On Thu, Mar 07, 2019 at 01:59:12PM +0900, Masahiro Yamada wrote: [snip]
[2]
The shell script keeps running even when an error occurs.
If any line in a shell script fails, probably it went already wrong.
I highly recommend to add 'set -e' at the very beginning of your shell script.
It will propagate the error to Make.
Ok I will consider making it -e. But please note that, the script itself does not have any bugs.
Heh. I do not know why you are so confident with your code, though.
OK, let's say this script has no bug.
But, the script may fail for a different reason. For example, what if cpio is not installed on the user's machine.
In such a situation, this script will produce empty kernel/kheaders_data.tar.xz, but the build system will continue running, and succeed.
Don't you think it will better to let the build immediately fail than letting the user debug a wrongly created image ?
Yes, I do think it is better and I am doing that in the next revision already. It is appended below.

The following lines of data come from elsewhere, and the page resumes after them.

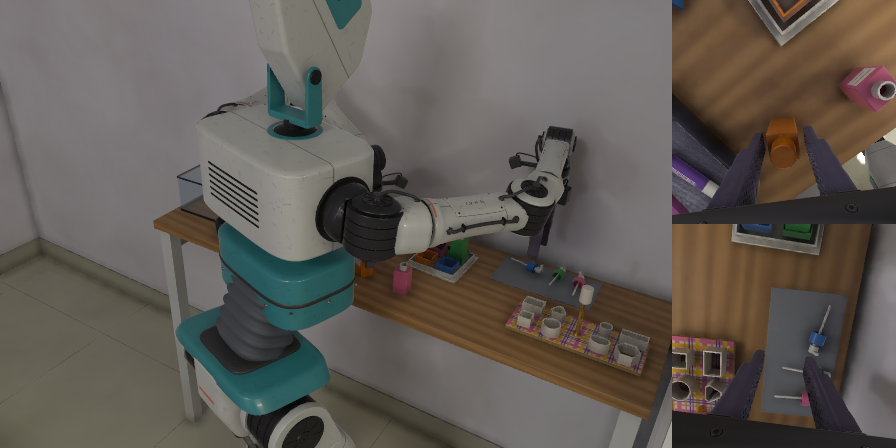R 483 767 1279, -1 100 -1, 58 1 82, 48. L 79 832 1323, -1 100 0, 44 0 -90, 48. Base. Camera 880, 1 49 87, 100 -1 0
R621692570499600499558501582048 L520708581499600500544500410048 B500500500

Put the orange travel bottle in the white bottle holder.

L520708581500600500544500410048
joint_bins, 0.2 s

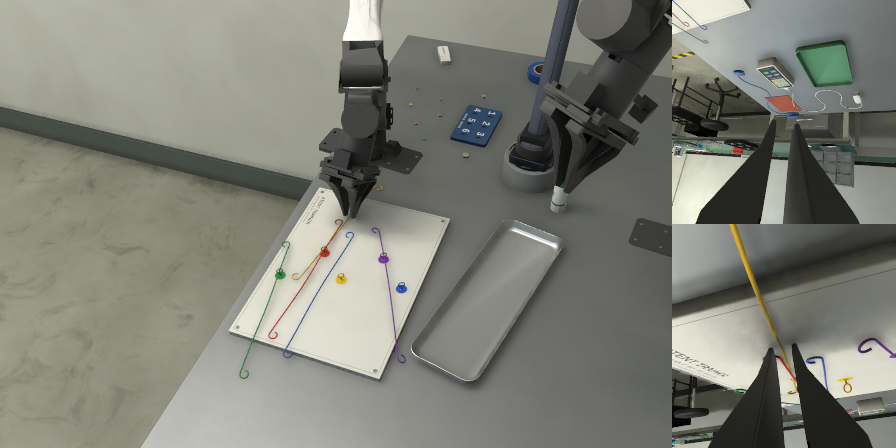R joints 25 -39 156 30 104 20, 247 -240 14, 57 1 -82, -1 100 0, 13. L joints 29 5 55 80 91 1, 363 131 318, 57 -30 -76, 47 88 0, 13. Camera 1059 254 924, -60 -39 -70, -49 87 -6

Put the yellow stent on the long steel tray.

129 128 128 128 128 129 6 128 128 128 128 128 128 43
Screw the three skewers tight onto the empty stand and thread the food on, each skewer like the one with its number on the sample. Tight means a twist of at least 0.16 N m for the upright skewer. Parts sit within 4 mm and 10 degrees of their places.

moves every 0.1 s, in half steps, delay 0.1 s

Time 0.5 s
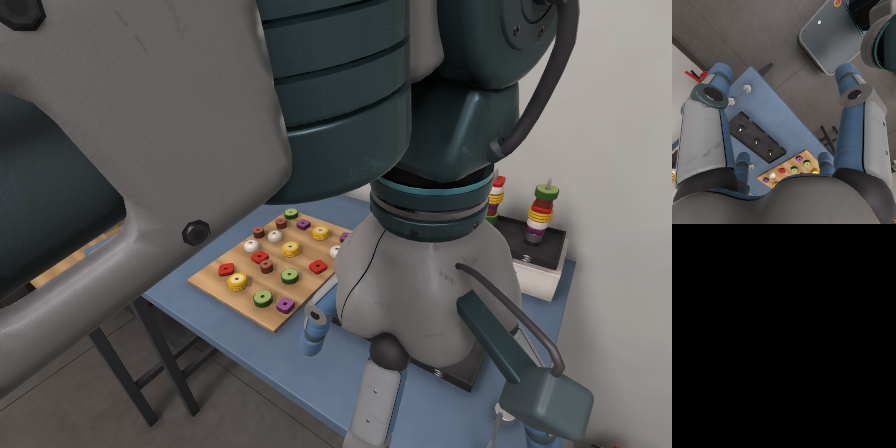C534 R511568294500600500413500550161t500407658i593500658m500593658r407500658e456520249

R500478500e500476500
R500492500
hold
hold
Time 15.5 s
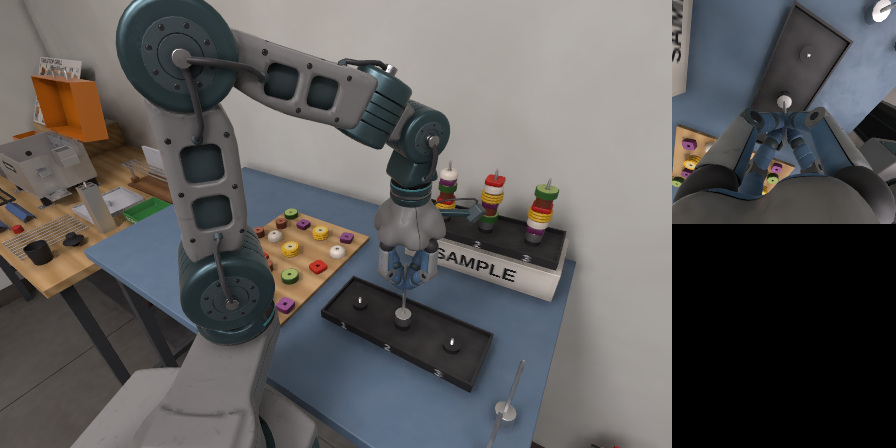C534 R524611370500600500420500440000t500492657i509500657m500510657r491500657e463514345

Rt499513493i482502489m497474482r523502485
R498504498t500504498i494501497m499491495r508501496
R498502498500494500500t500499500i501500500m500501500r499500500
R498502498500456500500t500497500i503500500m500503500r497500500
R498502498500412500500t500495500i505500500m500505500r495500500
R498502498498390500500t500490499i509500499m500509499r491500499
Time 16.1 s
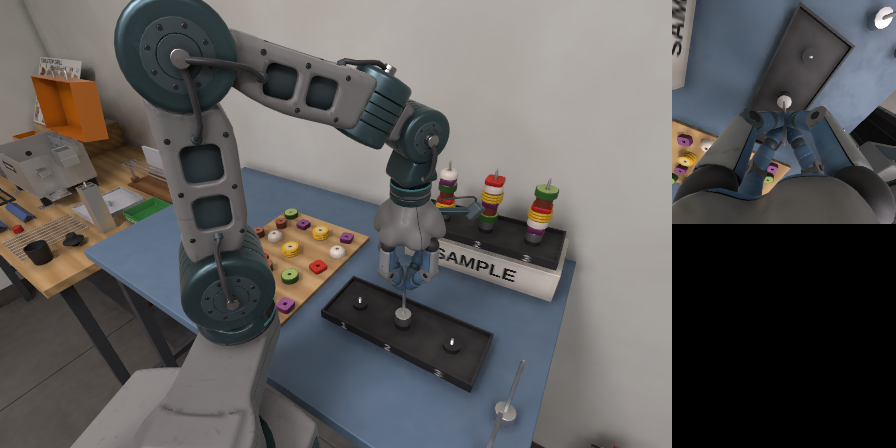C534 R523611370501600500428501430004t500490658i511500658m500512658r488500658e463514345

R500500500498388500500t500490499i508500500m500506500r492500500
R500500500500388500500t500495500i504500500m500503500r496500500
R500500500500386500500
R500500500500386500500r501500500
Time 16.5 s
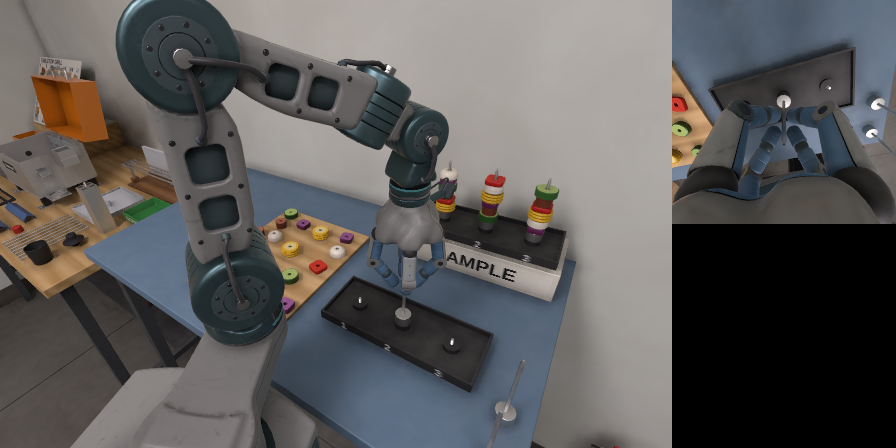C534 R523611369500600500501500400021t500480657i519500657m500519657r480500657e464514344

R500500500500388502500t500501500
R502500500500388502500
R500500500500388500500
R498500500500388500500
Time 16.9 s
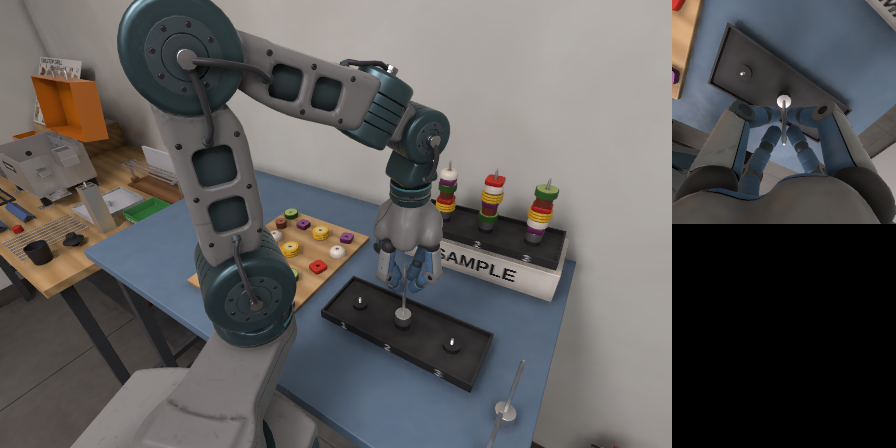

[5] strip-comments.pl is short enough, and I do not assume any other user.
IMHO, it would be cleaner to embed the one-liner perl into the shell script, for example, like follows:
find $cpio_dir -type f -print0 | xargs -0 -P8 -n1 perl -pi -e 'BEGIN {undef $/;}; s//*((?!SPDX).)*?*///smg;'
This does not work. I already tried it. But I guess I could generate the script on the fly.
I tested my code, and it worked for me.
perl -e <command_line>
is useful to run short code directly.
Sorry, previous attempts to use perl -pie didn't work but I tried your one liner and it does work. Below is the updated patch with this and all the other nits addressed including the module.lds one.
About module.lds for ia64 architecture, sorry to miss that - I did not test all architectures, just arm64 and x86 which I have hardware for. Interestingly kbuild robot didn't catch it either. Anyway it is addressed below.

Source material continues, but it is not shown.